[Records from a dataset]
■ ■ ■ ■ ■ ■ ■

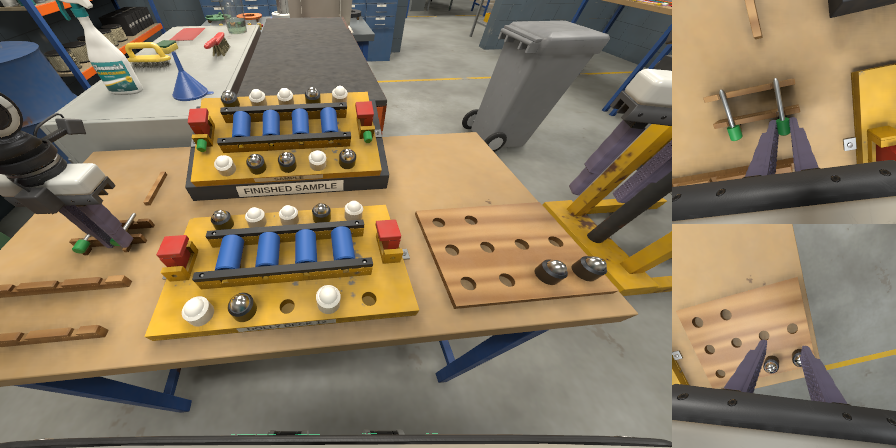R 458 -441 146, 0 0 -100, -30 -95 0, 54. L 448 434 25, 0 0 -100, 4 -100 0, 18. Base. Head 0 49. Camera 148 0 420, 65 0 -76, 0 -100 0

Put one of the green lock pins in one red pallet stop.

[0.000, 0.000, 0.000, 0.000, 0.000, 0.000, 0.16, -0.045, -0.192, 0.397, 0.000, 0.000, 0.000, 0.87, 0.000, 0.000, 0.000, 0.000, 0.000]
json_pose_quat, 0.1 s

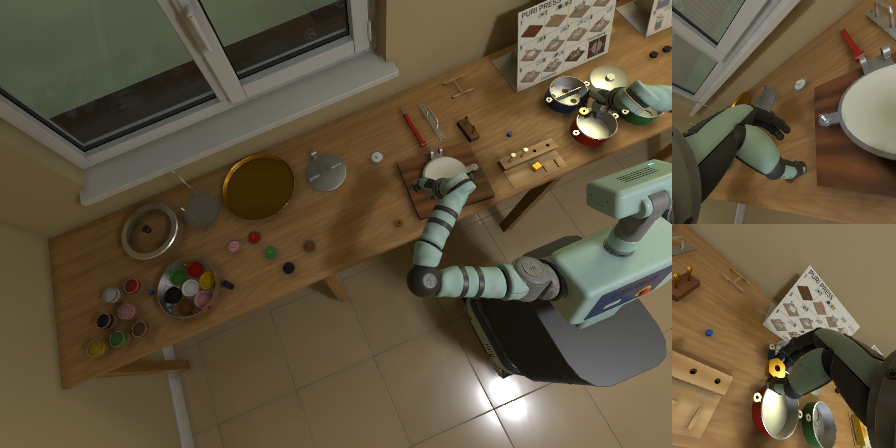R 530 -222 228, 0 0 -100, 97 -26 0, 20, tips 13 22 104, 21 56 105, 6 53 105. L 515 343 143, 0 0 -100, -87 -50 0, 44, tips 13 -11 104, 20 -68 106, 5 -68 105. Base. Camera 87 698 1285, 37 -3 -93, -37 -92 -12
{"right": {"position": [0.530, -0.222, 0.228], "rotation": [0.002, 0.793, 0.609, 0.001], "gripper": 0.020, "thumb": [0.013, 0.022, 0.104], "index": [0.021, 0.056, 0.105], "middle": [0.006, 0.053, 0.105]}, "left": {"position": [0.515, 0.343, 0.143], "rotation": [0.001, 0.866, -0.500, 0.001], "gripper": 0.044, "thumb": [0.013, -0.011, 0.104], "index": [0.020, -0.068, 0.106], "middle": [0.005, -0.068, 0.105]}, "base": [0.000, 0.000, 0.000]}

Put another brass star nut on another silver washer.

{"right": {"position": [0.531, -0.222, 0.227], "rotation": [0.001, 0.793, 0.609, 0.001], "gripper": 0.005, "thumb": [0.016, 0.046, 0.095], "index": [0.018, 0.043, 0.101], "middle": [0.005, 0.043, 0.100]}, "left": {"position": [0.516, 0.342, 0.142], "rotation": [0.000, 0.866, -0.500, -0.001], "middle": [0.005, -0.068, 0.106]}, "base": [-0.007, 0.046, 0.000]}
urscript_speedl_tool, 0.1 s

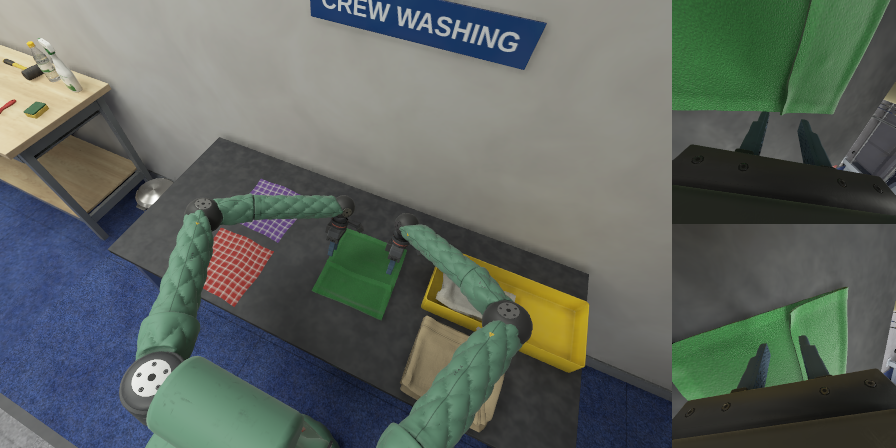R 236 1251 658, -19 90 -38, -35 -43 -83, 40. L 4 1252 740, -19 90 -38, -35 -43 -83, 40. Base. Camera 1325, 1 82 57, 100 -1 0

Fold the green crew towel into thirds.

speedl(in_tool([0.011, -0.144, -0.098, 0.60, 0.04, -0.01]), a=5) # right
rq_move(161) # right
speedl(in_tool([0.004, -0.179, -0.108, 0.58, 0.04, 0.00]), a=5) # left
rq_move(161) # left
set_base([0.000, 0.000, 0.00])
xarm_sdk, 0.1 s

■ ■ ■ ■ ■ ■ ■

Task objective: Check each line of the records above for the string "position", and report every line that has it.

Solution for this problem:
{"right": {"position": [0.530, -0.222, 0.228], "rotation": [0.002, 0.793, 0.609, 0.001], "gripper": 0.020, "thumb": [0.013, 0.022, 0.104], "index": [0.021, 0.056, 0.105], "middle": [0.006, 0.053, 0.105]}, "left": {"position": [0.515, 0.343, 0.143], "rotation": [0.001, 0.866, -0.500, 0.001], "gripper": 0.044, "thumb": [0.013, -0.011, 0.104], "index": [0.020, -0.068, 0.106], "middle": [0.005, -0.068, 0.105]}, "base": [0.000, 0.000, 0.000]}
{"right": {"position": [0.531, -0.222, 0.227], "rotation": [0.001, 0.793, 0.609, 0.001], "gripper": 0.005, "thumb": [0.016, 0.046, 0.095], "index": [0.018, 0.043, 0.101], "middle": [0.005, 0.043, 0.100]}, "left": {"position": [0.516, 0.342, 0.142], "rotation": [0.000, 0.866, -0.500, -0.001], "middle": [0.005, -0.068, 0.106]}, "base": [-0.007, 0.046, 0.000]}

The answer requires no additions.